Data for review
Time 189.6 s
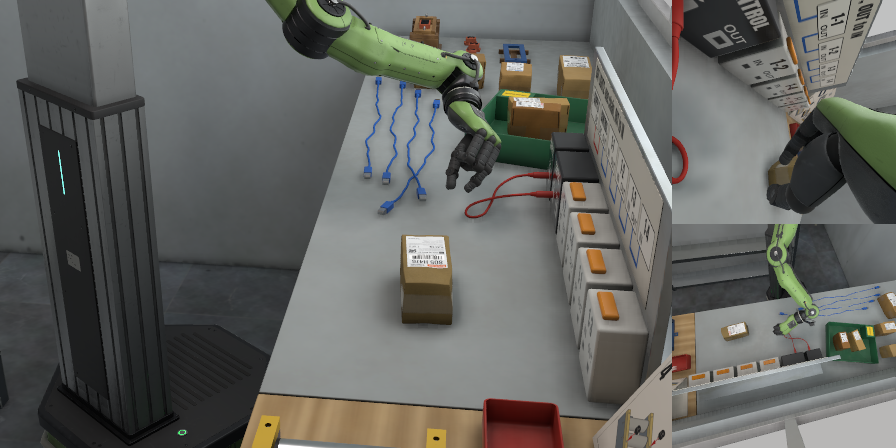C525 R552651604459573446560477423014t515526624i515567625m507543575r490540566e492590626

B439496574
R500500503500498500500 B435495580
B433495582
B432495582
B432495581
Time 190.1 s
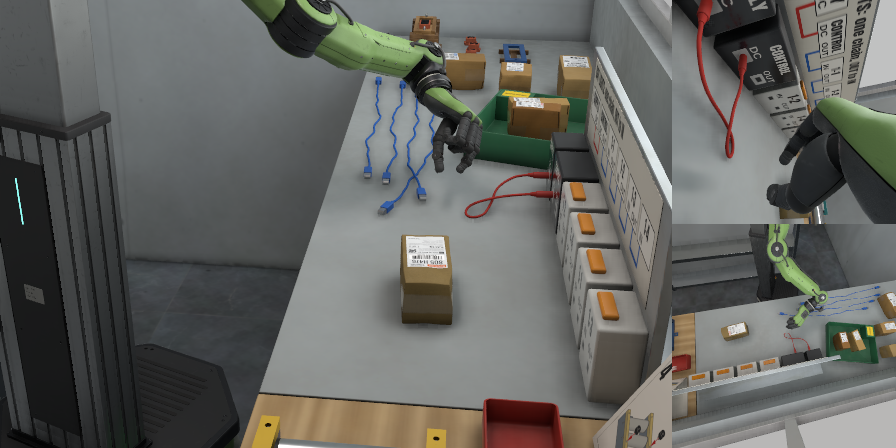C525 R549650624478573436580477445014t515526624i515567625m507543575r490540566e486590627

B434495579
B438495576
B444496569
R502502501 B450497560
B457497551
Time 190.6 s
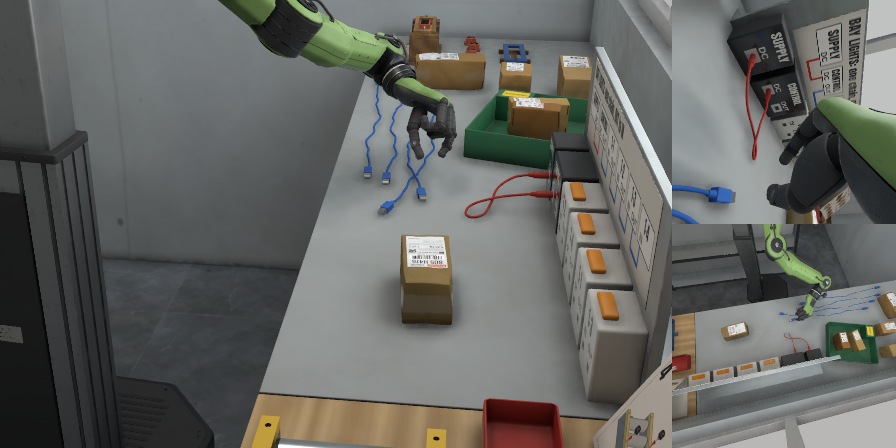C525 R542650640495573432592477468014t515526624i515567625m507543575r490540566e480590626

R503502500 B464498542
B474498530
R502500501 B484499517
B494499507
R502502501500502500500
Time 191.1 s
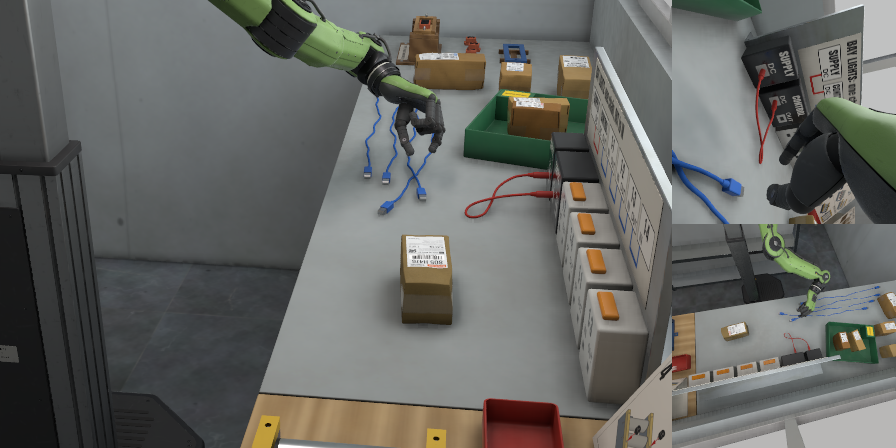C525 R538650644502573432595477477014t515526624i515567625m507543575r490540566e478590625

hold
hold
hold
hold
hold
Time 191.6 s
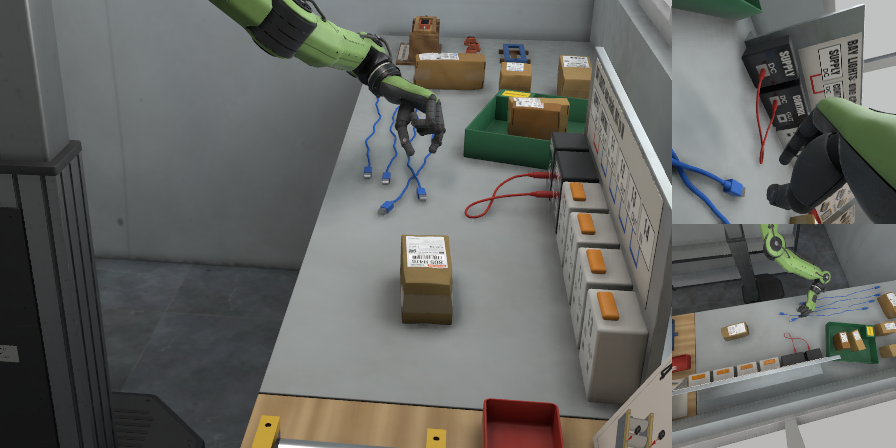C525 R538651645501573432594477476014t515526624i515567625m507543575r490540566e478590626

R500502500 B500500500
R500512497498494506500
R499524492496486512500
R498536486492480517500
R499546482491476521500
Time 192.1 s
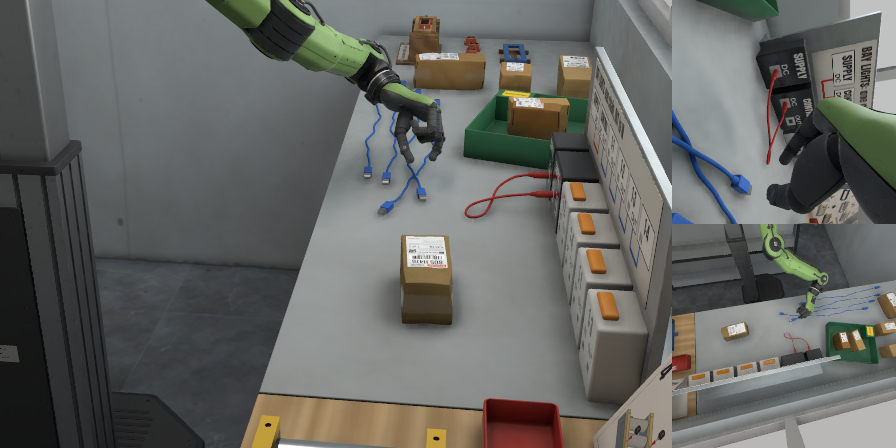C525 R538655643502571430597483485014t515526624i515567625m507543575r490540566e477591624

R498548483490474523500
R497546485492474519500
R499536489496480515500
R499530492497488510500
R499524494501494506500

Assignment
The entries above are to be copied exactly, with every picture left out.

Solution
Time 189.6 s
C525 R552651604459573446560477423014t515526624i515567625m507543575r490540566e492590626

B439496574
R500500503500498500500 B435495580
B433495582
B432495582
B432495581
Time 190.1 s
C525 R549650624478573436580477445014t515526624i515567625m507543575r490540566e486590627

B434495579
B438495576
B444496569
R502502501 B450497560
B457497551
Time 190.6 s
C525 R542650640495573432592477468014t515526624i515567625m507543575r490540566e480590626

R503502500 B464498542
B474498530
R502500501 B484499517
B494499507
R502502501500502500500
Time 191.1 s
C525 R538650644502573432595477477014t515526624i515567625m507543575r490540566e478590625

hold
hold
hold
hold
hold
Time 191.6 s
C525 R538651645501573432594477476014t515526624i515567625m507543575r490540566e478590626

R500502500 B500500500
R500512497498494506500
R499524492496486512500
R498536486492480517500
R499546482491476521500
Time 192.1 s
C525 R538655643502571430597483485014t515526624i515567625m507543575r490540566e477591624

R498548483490474523500
R497546485492474519500
R499536489496480515500
R499530492497488510500
R499524494501494506500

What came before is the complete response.